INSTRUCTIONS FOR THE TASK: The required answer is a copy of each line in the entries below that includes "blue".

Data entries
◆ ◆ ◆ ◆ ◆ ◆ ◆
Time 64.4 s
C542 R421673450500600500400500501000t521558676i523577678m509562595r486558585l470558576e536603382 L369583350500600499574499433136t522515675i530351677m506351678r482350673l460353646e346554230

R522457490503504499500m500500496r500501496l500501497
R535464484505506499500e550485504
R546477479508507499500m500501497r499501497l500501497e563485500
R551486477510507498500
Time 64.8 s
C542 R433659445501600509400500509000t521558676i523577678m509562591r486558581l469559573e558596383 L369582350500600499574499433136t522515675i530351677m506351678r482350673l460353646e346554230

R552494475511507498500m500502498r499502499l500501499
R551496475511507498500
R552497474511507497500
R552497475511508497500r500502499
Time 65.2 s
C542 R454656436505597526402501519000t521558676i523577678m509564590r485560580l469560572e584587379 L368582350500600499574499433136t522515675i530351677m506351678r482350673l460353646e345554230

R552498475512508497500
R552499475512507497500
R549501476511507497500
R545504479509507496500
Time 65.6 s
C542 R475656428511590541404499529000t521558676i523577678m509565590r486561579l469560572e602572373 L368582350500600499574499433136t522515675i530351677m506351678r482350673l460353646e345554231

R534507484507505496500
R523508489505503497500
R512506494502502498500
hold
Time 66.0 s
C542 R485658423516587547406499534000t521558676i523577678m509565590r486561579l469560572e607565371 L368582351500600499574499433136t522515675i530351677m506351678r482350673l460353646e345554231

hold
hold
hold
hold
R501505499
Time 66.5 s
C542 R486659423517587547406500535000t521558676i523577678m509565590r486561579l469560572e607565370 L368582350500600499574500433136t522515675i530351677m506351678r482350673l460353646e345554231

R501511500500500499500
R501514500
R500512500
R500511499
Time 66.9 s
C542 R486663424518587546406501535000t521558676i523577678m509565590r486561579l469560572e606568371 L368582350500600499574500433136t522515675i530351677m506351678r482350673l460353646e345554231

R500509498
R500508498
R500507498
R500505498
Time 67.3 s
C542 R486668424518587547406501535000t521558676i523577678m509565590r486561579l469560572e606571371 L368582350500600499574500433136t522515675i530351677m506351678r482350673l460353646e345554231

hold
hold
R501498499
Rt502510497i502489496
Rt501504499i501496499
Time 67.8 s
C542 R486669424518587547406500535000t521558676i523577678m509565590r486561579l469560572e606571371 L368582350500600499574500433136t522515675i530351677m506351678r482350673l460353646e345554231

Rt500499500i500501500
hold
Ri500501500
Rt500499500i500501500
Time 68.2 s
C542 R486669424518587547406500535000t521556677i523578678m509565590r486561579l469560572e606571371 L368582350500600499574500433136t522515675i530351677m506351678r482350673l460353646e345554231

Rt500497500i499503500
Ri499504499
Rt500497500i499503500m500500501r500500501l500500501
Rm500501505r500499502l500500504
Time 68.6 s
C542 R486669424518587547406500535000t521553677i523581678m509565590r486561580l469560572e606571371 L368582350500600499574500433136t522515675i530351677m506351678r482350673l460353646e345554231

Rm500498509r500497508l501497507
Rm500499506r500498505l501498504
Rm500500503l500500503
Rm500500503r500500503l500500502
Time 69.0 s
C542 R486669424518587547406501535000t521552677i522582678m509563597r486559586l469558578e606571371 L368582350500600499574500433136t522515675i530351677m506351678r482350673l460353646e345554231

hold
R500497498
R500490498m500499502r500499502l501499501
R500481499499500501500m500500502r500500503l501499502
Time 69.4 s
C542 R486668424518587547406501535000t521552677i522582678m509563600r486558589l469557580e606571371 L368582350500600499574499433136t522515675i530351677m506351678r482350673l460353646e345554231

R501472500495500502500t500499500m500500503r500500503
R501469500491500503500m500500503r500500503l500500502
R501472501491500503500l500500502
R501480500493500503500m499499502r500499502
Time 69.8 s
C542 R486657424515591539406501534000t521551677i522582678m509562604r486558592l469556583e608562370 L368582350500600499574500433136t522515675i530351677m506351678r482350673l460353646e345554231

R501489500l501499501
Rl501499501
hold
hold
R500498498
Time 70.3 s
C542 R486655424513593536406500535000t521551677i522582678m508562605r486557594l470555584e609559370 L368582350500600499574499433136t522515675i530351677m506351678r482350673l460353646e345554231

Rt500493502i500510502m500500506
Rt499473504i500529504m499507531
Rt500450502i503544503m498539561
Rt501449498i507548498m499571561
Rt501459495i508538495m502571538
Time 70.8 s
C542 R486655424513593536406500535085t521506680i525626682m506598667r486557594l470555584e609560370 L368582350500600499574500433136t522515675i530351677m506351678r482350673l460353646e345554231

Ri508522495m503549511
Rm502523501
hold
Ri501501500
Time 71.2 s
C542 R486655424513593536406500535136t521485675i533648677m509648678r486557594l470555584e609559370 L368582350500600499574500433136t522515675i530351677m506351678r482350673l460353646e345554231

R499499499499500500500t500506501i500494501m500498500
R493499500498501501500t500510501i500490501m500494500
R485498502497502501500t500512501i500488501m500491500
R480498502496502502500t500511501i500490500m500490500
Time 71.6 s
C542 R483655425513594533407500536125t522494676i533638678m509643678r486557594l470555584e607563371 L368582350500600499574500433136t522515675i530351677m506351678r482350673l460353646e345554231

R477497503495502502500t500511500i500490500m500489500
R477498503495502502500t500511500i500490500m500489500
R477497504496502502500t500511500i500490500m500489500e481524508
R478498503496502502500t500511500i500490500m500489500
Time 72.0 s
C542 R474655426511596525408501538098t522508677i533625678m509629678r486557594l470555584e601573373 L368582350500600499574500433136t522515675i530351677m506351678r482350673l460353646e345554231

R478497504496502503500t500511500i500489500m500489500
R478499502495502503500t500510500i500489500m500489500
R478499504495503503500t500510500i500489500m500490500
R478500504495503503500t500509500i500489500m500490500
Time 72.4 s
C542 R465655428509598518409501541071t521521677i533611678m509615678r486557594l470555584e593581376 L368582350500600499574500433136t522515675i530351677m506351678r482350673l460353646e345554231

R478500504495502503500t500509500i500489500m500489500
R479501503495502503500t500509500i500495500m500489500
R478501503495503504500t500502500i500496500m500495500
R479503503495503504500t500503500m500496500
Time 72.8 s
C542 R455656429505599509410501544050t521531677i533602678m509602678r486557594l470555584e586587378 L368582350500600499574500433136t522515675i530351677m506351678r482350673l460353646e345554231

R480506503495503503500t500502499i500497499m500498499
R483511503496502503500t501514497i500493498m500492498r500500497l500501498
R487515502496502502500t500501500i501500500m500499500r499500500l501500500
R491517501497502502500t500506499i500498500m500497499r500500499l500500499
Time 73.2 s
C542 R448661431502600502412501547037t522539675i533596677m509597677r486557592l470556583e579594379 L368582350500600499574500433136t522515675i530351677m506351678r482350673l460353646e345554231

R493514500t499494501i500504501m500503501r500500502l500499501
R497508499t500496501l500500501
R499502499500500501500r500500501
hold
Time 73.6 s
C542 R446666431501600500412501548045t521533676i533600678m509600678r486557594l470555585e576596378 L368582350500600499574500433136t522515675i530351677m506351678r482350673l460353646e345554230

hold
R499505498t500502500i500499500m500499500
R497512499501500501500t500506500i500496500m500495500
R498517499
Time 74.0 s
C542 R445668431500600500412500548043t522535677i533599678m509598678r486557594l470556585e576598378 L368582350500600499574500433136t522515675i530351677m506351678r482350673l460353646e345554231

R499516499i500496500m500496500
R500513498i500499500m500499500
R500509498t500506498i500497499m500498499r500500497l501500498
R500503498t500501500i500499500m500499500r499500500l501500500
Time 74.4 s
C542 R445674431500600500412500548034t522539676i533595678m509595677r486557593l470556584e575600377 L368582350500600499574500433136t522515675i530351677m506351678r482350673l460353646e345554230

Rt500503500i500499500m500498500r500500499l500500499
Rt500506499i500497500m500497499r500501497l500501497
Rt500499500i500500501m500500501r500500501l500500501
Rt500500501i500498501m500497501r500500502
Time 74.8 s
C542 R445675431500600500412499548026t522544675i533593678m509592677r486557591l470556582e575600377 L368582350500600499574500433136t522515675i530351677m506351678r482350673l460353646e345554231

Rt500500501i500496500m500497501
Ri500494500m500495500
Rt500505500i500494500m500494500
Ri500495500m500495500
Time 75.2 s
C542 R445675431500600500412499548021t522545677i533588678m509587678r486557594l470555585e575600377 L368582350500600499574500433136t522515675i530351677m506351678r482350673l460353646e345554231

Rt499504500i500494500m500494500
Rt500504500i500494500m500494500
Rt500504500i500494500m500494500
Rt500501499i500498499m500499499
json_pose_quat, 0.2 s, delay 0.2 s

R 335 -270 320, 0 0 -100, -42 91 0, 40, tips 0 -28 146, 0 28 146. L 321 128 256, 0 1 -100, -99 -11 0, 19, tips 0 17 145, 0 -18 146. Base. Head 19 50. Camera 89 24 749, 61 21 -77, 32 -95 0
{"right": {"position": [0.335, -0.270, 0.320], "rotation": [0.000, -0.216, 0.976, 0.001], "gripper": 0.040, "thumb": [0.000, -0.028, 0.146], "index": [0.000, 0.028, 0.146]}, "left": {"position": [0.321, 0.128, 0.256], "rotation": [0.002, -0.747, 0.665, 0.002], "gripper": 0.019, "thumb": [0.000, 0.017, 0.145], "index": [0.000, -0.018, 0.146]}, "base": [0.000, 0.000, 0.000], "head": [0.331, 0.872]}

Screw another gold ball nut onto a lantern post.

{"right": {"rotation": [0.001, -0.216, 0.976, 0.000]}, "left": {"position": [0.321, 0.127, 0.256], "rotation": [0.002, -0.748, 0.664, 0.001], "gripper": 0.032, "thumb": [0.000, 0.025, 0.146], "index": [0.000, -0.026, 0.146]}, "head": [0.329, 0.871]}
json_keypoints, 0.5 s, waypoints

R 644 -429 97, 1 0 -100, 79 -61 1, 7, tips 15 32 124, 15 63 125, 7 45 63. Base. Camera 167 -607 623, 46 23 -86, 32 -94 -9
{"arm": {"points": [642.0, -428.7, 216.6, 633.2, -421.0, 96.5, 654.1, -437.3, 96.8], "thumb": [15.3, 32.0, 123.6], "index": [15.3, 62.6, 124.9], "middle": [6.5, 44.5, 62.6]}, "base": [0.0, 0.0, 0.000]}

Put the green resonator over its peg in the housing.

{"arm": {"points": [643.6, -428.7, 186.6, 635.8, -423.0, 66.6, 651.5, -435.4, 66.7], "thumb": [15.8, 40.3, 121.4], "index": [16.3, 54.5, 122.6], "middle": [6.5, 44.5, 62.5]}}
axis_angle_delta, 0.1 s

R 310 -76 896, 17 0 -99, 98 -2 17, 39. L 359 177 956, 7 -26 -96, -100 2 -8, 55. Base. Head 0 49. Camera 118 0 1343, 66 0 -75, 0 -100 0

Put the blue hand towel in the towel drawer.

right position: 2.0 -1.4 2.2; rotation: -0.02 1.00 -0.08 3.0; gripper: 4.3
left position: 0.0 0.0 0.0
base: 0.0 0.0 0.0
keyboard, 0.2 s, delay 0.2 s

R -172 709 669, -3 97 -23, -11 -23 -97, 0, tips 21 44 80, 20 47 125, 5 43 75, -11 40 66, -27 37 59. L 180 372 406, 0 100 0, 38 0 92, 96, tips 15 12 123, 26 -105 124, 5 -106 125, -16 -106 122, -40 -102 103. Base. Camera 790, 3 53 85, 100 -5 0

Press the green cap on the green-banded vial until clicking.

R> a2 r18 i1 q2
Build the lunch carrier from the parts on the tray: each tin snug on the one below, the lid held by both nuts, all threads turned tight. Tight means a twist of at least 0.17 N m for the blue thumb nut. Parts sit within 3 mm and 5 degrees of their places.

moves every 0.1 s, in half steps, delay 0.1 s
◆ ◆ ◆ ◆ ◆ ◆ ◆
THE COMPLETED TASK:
Put the blue hand towel in the towel drawer.
Build the lunch carrier from the parts on the tray: each tin snug on the one below, the lid held by both nuts, all threads turned tight. Tight means a twist of at least 0.17 N m for the blue thumb nut. Parts sit within 3 mm and 5 degrees of their places.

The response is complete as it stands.